How does my philosophy differ from my employer’s? Being that I work on two units, my scope of coverage is wider, with more specific details. Also, I feel like I advocate more for patient outcomes, where my employer, a for-profit company, focuses more on the financial aspects of providing care.

How is it the same? The primary objective, delivering care to patients who cannot help themselves is the same, as well as the general goal of healing. In order for an organization to function well, all individual components must work together in a synergistic manner to produce an entity greater than the sum of its parts. Subsequently, all employees of any organization must share at least some common philosophies.

What are the areas of conflict and how do you resolve them? One of the major areas of conflict at UVSH is sick calls. If you speak with any infectious control manager at any hospital they tell you to stay home if you are sick. However, UVSH gives such strict rules regarding sick calls that hardly make it possible to call in sick. They put time frames on sick calls for instance, saying you must call in 6 hours before the start of your shift (as if you know at midnight that you are going to start vomiting at 3 am). While I appreciate the difficulties of staffing an organization operating 24/7, I more adamantly feel that in order to confidently tell our patients and families that we truly “promote a healing and nurturing environment” and “respect the regulatory environment in which we operate”, the call off process should be a realistic option and we should not be treated like criminals when we have to make such calls.

Monday, February 8, 2010

Patient Advocacy

What? Advocacy, according to Merriam Webster, is the “active support of an idea or cause, especially the act of pleading or arguing for something.” This definition gives us the foundation of patient advocacy. Based on this definition, we could say that patient advocacy means actively supporting, pleading, or arguing for our patients.

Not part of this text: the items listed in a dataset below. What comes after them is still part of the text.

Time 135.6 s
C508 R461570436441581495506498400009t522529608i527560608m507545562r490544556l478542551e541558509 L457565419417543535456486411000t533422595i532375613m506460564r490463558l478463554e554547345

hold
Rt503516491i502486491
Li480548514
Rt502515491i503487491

So What? So why is patient advocacy so important? Why do we, as nurses carry the responsibility of acting as patient advocates? As nurses, we often serve as liaisons in a multidisciplinary team. We speak to doctors, therapists (PT, OT, ST, RT, etc.), family and friends, and other health care providers to share assessments and suggestions. We are asked questions- sometimes, a lot of questions. We assume the role as patient advocate for patients who are unconscious, obtunded, confused, being pressured by family/friends, or are otherwise unable to advocate for themselves.

Now what? Any nurse serving any patient population should expect to serve as a patient advocate. Additionally, we need to understand the responsibility befalls us as advocates. Patients and their families use information from nurses to make critical decisions, sometimes involving life and death situations. It is important that we do our best to provide accurate information with regards to patient’s long-term prognoses without being overly grim.

In the Neuroscience Critical Care Unit I work in, we often serve as patient advocates for patients who cannot speak, or who may never recover from their condition and will likely have a poor quality of life if they do survive. We are expected to help families understand what the patient may or may not be experiencing and give them information on which they will base end-of-life decisions. We often influence (intentionally or not) decisions that literally impact people’s lives. I think it is easy to become jaded, or numb to this process at times. However, it is important that we maintain a sensitive approach with people, as they encounter these live changing crossroads.